這般溫潤如玉,如沐春風一般的聲音傳至祈裀耳中卻是那般刺耳,只是措辭委婉,并未直言罷了。
祈裀輕嘆一聲她不愿得罪云宮,卻有苦于對于魔皇陛下的承諾,很是無奈。
云瀾湊到滄跡耳邊輕語幾聲,滄跡默默點頭:“不如姑娘替我們引路前去魔皇皇都。”
祈裀掐算著,云錦的靈柩此刻應該已經到了主君府,而眼前的兩人顯然還不知她已身死火海之事:“自然。”
主君府中,青色的長劍抵在卿今脖頸處,一滴血紅的鮮血順著劍身低落,那細微的聲音在僻靜得堂間升起,此刻她精心布下的法陣以及被破,金袍女子沖進,而他的身邊還跟著一個清瘦的中年男人,男人的眉宇中帶著死寂。
東方俞桉站在身側,又一次拿出一張面具遮住了臉上的容顏。
兩方對峙,都未曾動過半分,云錦再等慕容熙,二魔皇同事也在等祈裀。
云錦看著眼前那個,一人之下,萬人之上的域皇,眼底的冰冷已無法遮蓋,如今的摸魚時何番景象人盡皆知,魔皇昏庸無道沉迷美色,紅顏禍水終究負了魔都百年社稷,而造成這一切的便是卿今的妹妹,如今獨冠后宮的卿皇后,也正是借著她的高枝,卿今雖不堪大用但卻屹立多年不倒,而域皇卻也是萬般縱容,他這幾年也更顯張狂目中無人。
魔皇懦弱的性格,雖為君王但卻沒有半點君王得架勢,面對云錦兇狠暴戾的目光更是不敢開口。
突然,一個少女溫柔的聲音傳來,云錦的瞳孔猛地便是一陣,方才眼底的暴戾全部消散,剩下的只有無盡的懷念。
她本以為等來的是慕容熙,她怔怔的轉過頭看著那個已經三年未見的身影:“姐姐。

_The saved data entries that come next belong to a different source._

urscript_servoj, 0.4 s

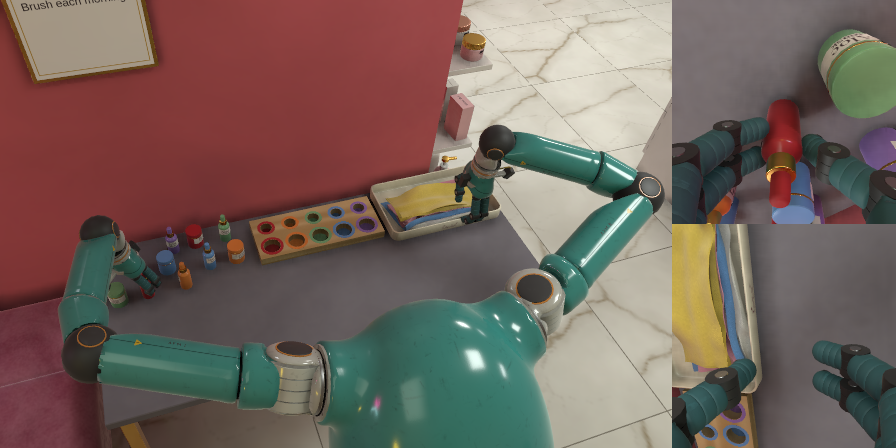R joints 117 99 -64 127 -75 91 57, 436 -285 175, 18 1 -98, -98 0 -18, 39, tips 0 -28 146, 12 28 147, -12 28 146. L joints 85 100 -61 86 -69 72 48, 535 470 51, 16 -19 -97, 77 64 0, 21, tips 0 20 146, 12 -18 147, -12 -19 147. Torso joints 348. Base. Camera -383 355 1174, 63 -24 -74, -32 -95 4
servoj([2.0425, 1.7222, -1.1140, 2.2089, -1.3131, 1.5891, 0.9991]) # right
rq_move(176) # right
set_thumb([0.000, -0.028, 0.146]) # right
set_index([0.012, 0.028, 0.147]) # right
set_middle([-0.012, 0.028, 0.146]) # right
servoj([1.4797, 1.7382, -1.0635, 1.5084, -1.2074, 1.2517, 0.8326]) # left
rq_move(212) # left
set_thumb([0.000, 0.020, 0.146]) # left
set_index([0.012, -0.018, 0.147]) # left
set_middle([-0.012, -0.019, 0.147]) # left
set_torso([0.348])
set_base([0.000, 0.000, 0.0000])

”她輕聲開口,語氣哽咽,那是她除去師父師公之外最敬重的人。
那個少女恍若昨日一般,仍是一身白衣絕世,澄澈的雙眸與眼底的溫柔,從不是她渾濁的瞳孔與寒光能匹敵的。
滄跡看著身邊少女原來是她妹妹。
云瀾落在她的身側,撫著少女的長發。
隨之而來的是一個紫色的身影,祈裀站在魔皇身側輕語:“是云宮少主和仙域云瀾。”
滄跡面對清瘦男子微微一禮:“魔皇陛下。”
“云宮少主。”魔皇回應。
聞之,云錦有些詫異的看著云瀾,到嘴邊的話還是未能問出口。
他們身后姍姍來遲的紫色身影見到眼前一幕頓時停住了腳步,一瞬間所有人的目光落在他的身上,而慕容熙一臉驚訝的看著滄跡,再看看他身邊的云瀾暗道不好,他長呼一口氣欲哭無淚,完了……完了完了完了完了,徹底完了。